Oh don't mention PostgreSQL :-).

Stonebraker wrote in 1981 a paper "Operating System Support for Database Management" that listed some very basic things that the kernel could do to make IO better for DBMSes. 35 years later, and not much has happened (for the better at least).

It has taken 15 years for a particularly stupid aspect of page_cluster implementation to get fixed, yet new JavaScript frameworks are released every day :-). "Management" just don't care.

NFS blocking

Posted Apr 6, 2017 5:04 UTC (Thu) by fratti (subscriber, #105722) [Link] (1 responses)

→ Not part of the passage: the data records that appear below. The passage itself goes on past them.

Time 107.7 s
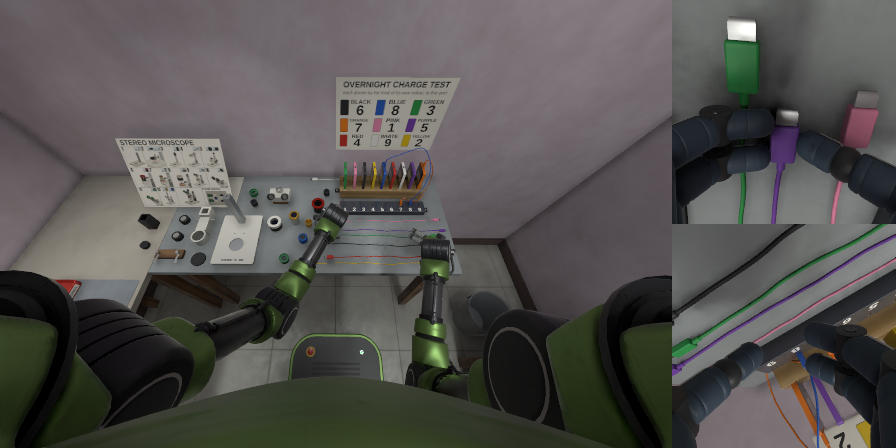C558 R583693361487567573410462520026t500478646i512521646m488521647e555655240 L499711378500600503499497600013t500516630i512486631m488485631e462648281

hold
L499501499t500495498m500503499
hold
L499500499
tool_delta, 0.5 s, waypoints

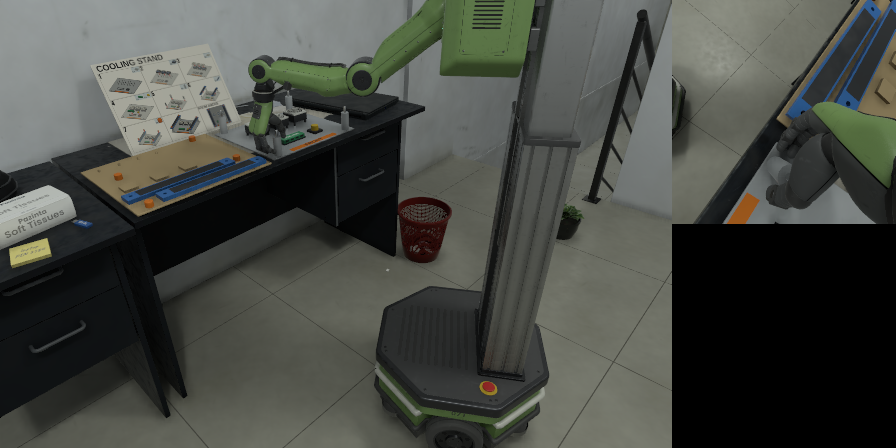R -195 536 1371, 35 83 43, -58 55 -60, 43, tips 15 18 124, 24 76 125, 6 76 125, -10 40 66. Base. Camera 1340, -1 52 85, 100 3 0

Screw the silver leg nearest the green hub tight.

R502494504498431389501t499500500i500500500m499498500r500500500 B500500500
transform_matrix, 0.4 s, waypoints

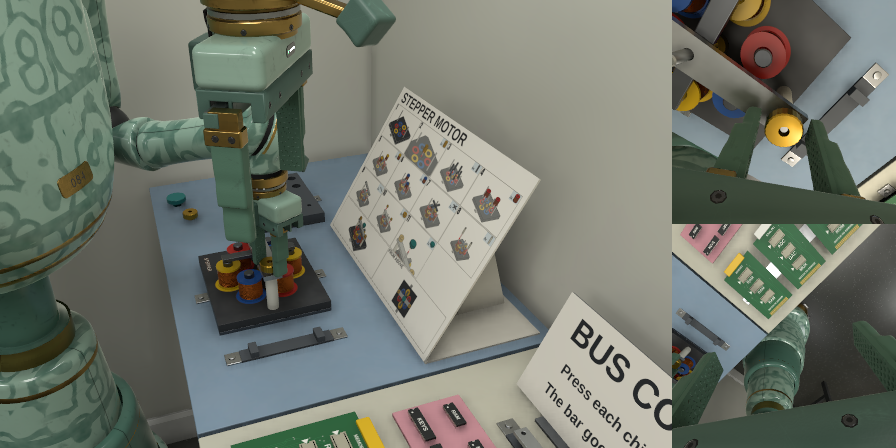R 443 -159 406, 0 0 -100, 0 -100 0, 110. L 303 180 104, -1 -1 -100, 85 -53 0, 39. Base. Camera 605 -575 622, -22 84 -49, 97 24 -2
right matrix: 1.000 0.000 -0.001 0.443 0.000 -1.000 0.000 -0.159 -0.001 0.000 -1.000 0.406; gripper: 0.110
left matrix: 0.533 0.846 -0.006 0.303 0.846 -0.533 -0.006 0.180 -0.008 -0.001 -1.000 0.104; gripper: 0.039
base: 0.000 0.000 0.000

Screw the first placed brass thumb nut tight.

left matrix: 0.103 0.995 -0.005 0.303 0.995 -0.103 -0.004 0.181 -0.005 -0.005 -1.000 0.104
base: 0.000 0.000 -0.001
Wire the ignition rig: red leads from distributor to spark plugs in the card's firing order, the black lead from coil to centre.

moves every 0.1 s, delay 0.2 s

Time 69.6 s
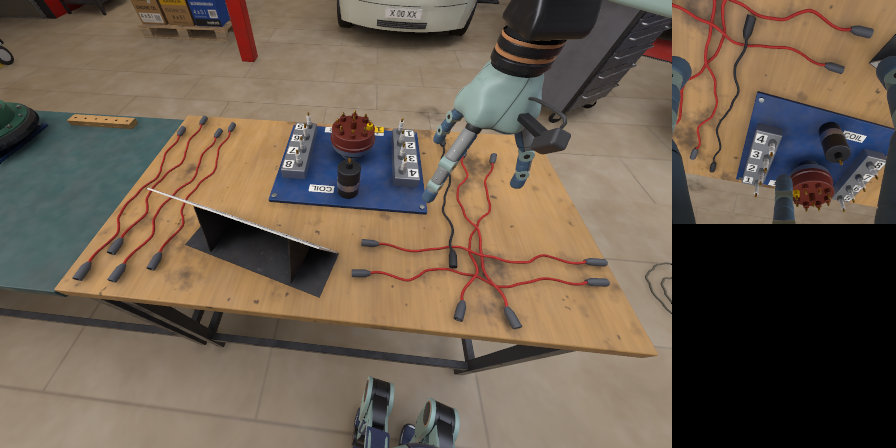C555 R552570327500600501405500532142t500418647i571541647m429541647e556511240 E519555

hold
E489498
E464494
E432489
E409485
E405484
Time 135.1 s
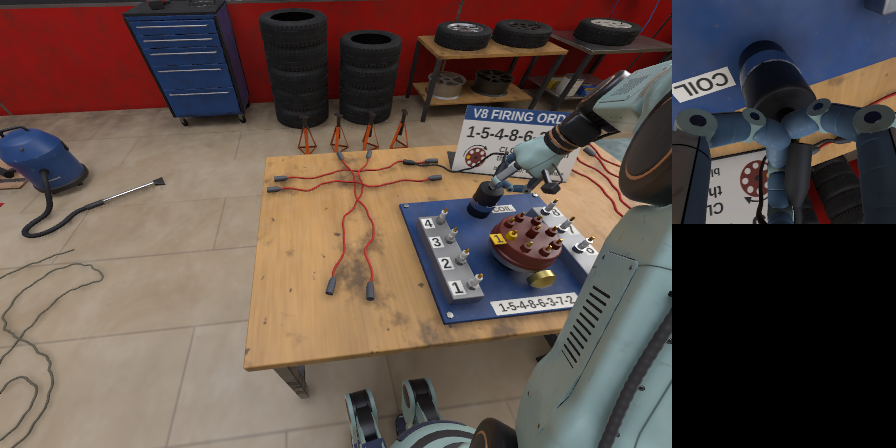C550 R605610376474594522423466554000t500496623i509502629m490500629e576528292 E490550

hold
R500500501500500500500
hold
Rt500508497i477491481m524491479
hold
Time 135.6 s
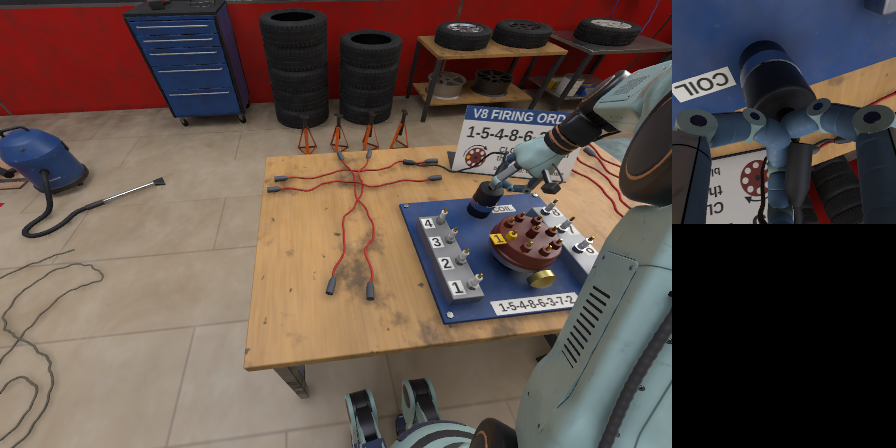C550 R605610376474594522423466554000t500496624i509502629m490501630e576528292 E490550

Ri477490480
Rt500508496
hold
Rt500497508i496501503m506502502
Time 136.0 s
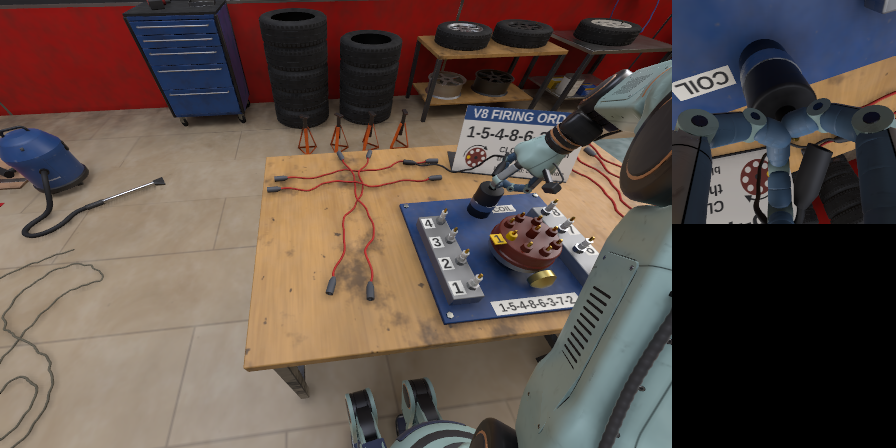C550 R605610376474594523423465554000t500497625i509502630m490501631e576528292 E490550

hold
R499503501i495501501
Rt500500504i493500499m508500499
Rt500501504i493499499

>that would help with NFS blocking indefinitely when the server goes away, for example.

That always seemed a little awkward to me. While I get that NFS wasn't made to be used in settings where you don't have really stable connections, getting a bunch of zombies whenever you accidentally yank the USB Ethernet dongle from your laptop during a backup is certainly not pleasant.

Somewhat related, are FUSE filesystems like sshfs unaffected by this entirely?

NFS blocking

Posted Apr 8, 2017 19:23 UTC (Sat) by jlayton (subscriber, #31672) [Link]

No, fuse's fsync calls filemap_write_and_wait_range, which does an uninterruptible sleep. Almost everything in the kernel that waits on pages to be written out does so with a TASK_UNINTERRUPTIBLE sleep, mostly via wait_on_page_writeback()).

In broad strokes, I'd like to see us add wait_on_page_writeback_killable/interruptible, and use those where we can. That does mean looking closely at different places where it's called and making a reasonable judgement of whether it's safe and what to do with errors from being signalled there.